Yevgeny Bulochnik
  • Contents
  • Medimap Lite
  • Data Munging and Wrangling
  • Fun with Geotagging
  • The Map
  • The Bundle
  • Conclusions
Medimap Lite

Yevgeny Bulochnik

Lite version of a fullstack project to visualize medicare costing data for various HCPCS Codes. Data for Oregon is embedded in the javascript bundle.

Medimap Lite

This is an interesting project born out of a data set my brother showed me. The data set, published by CMS, shows annualized charges and payments per NPI for HCPCS codes billed by various physicians and facilities. It has a mix of what appears to be facility fees and physician professional fees, with the most recent data coming from 2017.

My brother had a great idea, what if it was possible to geomap this dataset. How interesting would it be to see payment and reimbursement differences by geographical locations, or at the very least explore the data set with more an emphasis on location. Could this data be used to increase pricing transparency? How much do charges differ for the same HCPCS codes based on provider location? How much of a difference is there between what providers/facilities charge vs how much medicare reimburses?
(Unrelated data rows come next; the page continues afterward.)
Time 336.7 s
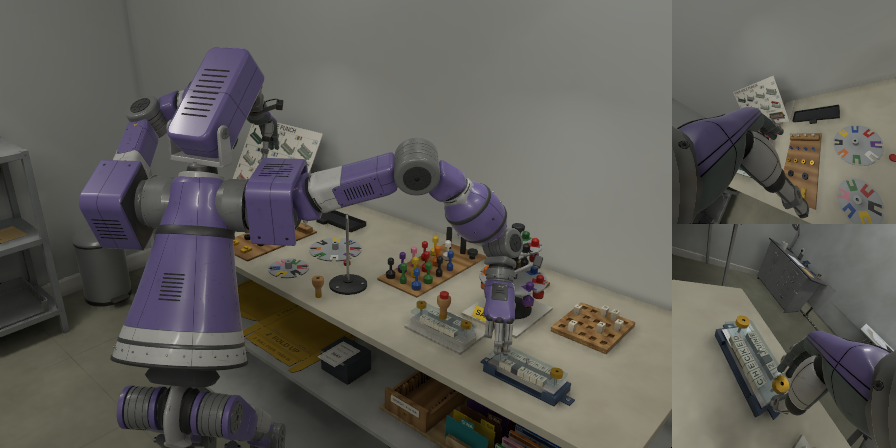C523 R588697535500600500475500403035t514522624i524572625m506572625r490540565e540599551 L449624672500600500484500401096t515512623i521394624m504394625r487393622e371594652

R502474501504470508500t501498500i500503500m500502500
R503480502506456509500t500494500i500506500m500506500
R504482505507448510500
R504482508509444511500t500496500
Data Munging and Wrangling

This CMS dataset was one of the larger sets I have worked with. It was pleasantly surprising how easily (given enough ram) it was to manipulate using python and pandas. Immediately, a few concerns came up. First many of the addresses assigned to NPI numbers were "programmatically" unique, but in reality were the same addresses. Some had an additional unit number or secondary street address for example. It would be unrealistic to geomap all 10 million records individually. A more sound approach would be to identify all unique addresses, geo tag those, then reassign them back so specific providers/facilities. A similar approach was used to map HCPCS codes to specific charges.

As I continued to explore the dataset, some more caveats became obvious. First, it appeared the charges are always associated with only one location. The location tied to the providers or facilities NPI number. If a provider, for example, worked at multiple locations the charges would all fall under whatever location that providers NPI number was registered at. Another concern, was what appeared to be a mix of professional fees and facility fees for some charges. In some cases it was easy to see the facility vs professional fee charge, in others it seemed like both were rolled into one.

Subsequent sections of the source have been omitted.